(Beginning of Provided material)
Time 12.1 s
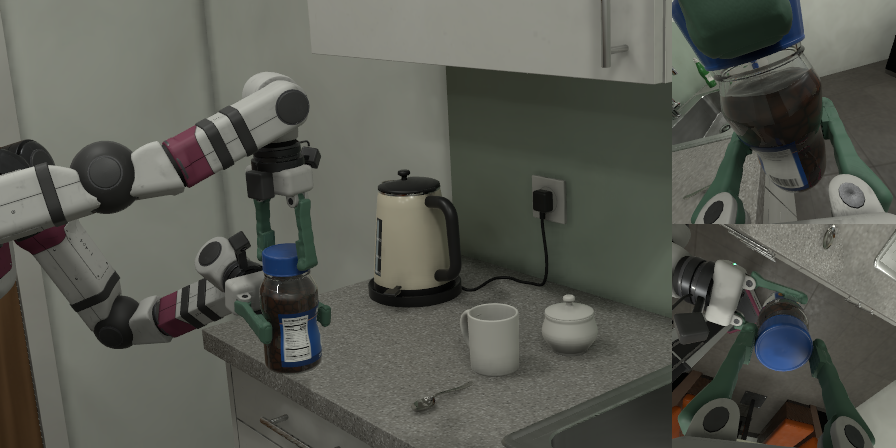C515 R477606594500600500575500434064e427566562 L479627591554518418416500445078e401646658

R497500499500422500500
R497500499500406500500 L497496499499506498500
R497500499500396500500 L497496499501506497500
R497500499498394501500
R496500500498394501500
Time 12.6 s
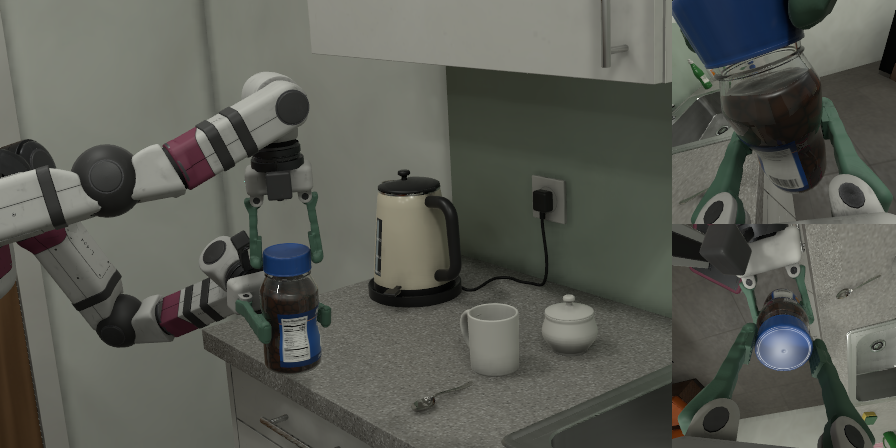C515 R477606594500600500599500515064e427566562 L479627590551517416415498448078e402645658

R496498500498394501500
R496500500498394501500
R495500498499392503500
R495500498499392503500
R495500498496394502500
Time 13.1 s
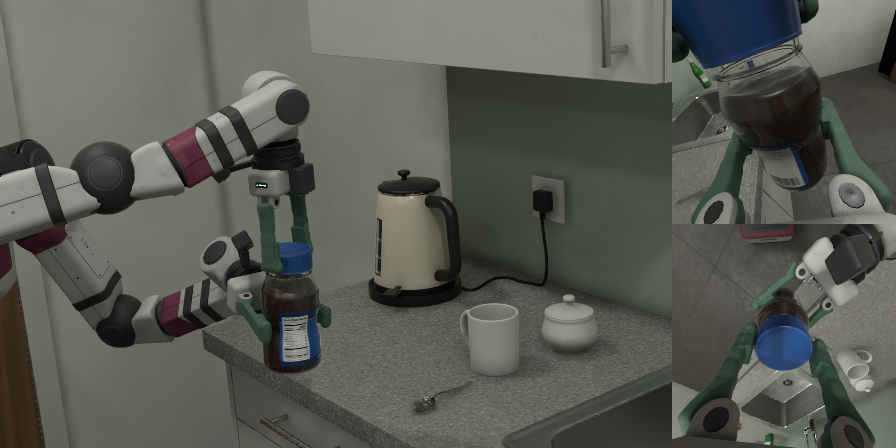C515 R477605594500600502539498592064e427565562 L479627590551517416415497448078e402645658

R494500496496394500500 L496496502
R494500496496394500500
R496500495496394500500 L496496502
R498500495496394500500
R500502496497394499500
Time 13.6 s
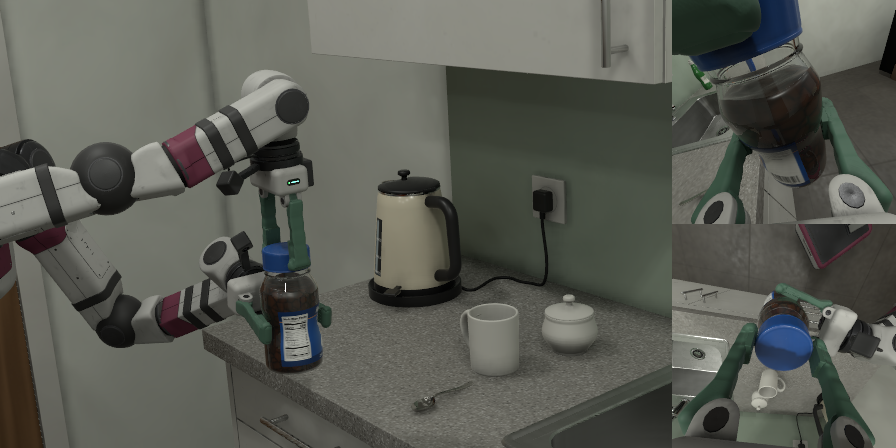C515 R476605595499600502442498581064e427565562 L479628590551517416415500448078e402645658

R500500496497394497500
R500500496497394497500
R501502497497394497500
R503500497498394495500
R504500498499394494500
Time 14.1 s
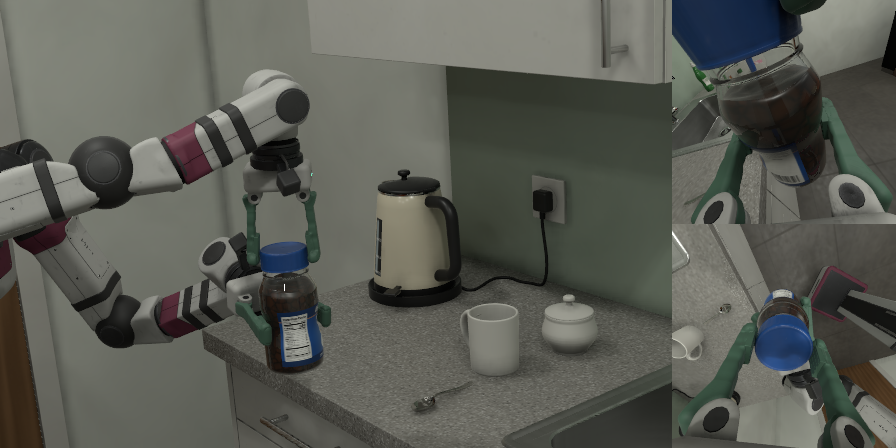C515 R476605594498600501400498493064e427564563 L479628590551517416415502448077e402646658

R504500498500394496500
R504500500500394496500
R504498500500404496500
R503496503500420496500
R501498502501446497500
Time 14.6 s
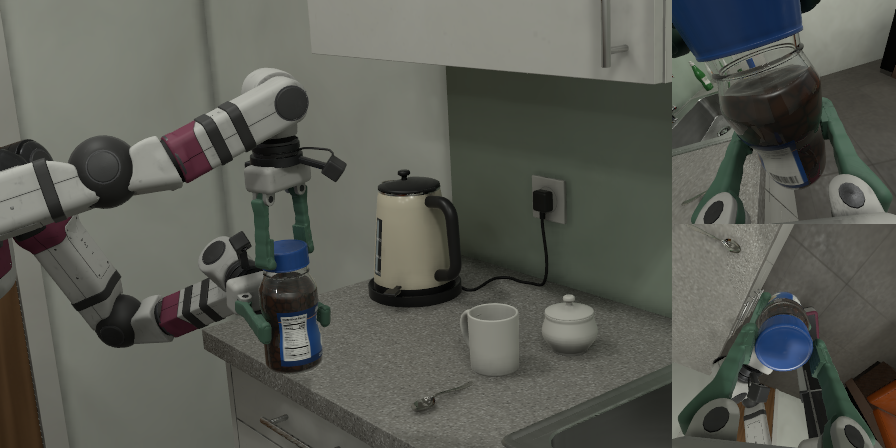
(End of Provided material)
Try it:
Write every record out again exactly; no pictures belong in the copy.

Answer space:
Time 12.1 s
C515 R477606594500600500575500434064e427566562 L479627591554518418416500445078e401646658

R497500499500422500500
R497500499500406500500 L497496499499506498500
R497500499500396500500 L497496499501506497500
R497500499498394501500
R496500500498394501500
Time 12.6 s
C515 R477606594500600500599500515064e427566562 L479627590551517416415498448078e402645658

R496498500498394501500
R496500500498394501500
R495500498499392503500
R495500498499392503500
R495500498496394502500
Time 13.1 s
C515 R477605594500600502539498592064e427565562 L479627590551517416415497448078e402645658

R494500496496394500500 L496496502
R494500496496394500500
R496500495496394500500 L496496502
R498500495496394500500
R500502496497394499500
Time 13.6 s
C515 R476605595499600502442498581064e427565562 L479628590551517416415500448078e402645658

R500500496497394497500
R500500496497394497500
R501502497497394497500
R503500497498394495500
R504500498499394494500
Time 14.1 s
C515 R476605594498600501400498493064e427564563 L479628590551517416415502448077e402646658

R504500498500394496500
R504500500500394496500
R504498500500404496500
R503496503500420496500
R501498502501446497500
Time 14.6 s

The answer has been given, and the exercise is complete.